Introduction: Thalassemias (thal) are the most common monogenic diseases worldwide. The spectrum of β-thal mutations among Vietnamese populations indicates a noticeable heterogeneity.Purpose: to define the molecular basis of mutations affecting β-globin gene in Central Vietnam, and the phenotype/genotype relationship in β-thal patients.Patients and methods: 226 subjects (138 β-thal carriers, 57 patients affected by β-thal intermedia and 31 affected by β-thal major) were examined by sequencing of β-globin genes. 88 patients were evaluated for α-thal genes and the -158(C>T) polymorphism at the Gγ-globin gene.Result: 12 mutations were observed.

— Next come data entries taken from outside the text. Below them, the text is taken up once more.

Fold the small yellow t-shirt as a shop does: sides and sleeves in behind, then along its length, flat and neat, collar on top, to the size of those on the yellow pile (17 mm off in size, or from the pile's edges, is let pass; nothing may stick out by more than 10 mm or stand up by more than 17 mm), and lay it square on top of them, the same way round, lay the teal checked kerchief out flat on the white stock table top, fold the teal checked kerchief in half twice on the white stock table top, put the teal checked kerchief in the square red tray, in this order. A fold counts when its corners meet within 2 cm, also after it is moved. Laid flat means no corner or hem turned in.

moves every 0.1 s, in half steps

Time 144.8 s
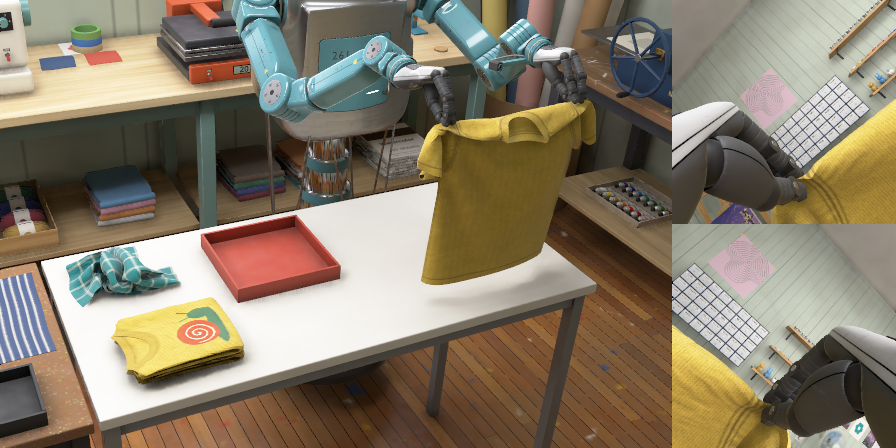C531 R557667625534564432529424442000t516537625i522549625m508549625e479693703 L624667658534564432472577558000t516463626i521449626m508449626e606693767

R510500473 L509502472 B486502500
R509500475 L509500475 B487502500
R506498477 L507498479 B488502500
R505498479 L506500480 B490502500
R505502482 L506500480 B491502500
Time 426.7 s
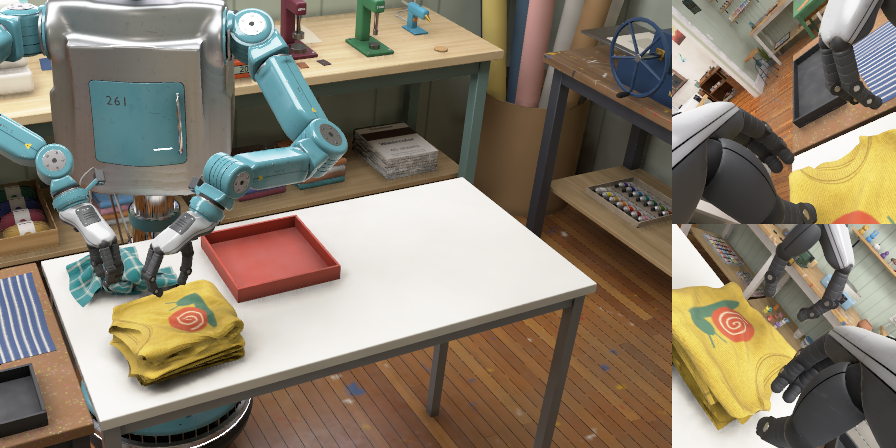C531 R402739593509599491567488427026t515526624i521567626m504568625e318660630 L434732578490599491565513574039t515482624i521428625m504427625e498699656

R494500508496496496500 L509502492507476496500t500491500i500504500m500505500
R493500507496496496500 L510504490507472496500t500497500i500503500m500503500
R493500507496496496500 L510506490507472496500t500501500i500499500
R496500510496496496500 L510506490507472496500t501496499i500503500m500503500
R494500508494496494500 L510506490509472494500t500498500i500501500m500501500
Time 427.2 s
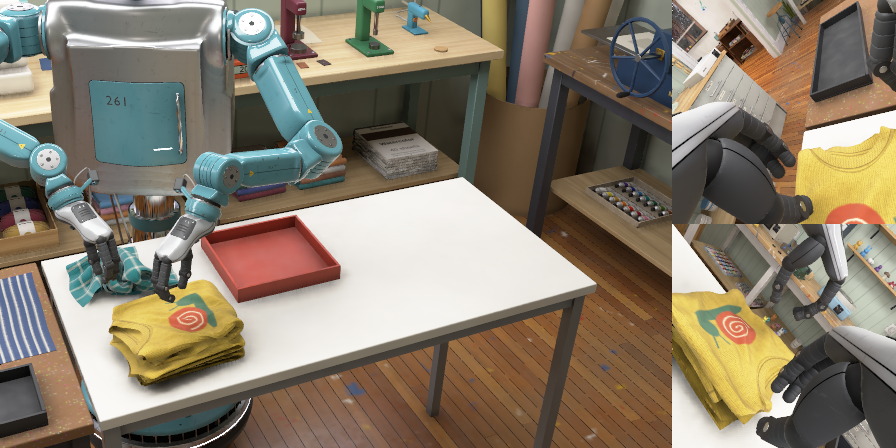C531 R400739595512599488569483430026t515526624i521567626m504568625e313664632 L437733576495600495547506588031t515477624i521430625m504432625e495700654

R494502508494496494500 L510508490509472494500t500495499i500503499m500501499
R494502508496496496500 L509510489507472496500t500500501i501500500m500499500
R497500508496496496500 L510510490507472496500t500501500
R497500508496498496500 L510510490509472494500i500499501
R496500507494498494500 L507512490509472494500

Four resulted the most common: the HbE, cd 17(A>T), cds 41/42(-TTCT) and IVS-I-1(G>T) accounting for 86.94%. Less frequent were: cds 71/72(+A), -28(A>G), cd 95(+A), cd 26(G>T), observed in 11.46% of chromosomes, whereas the -198(A>G), -72(T>A), -50(G>A) and cds 14/15 (+G) resulted rare. The βE/βE, βE/β+, β+/β+ genotypes were observed in mildly affected patients, whereas the βo/βo resulted limited to thal major ones. The coinheritance of α-thal undoubtedly ameliorates the severity of the disease. No clear correlation was observed between -158 (C>T) Gγ polymorphism and severity of β-thal.Conclusion: The allelic frequencies of β-thal mutations observed in Central Vietnam appears to be quite different with respect to those observed in other Vietnamese regions as well as to SEA countries. These results will impact future large screening campaigns.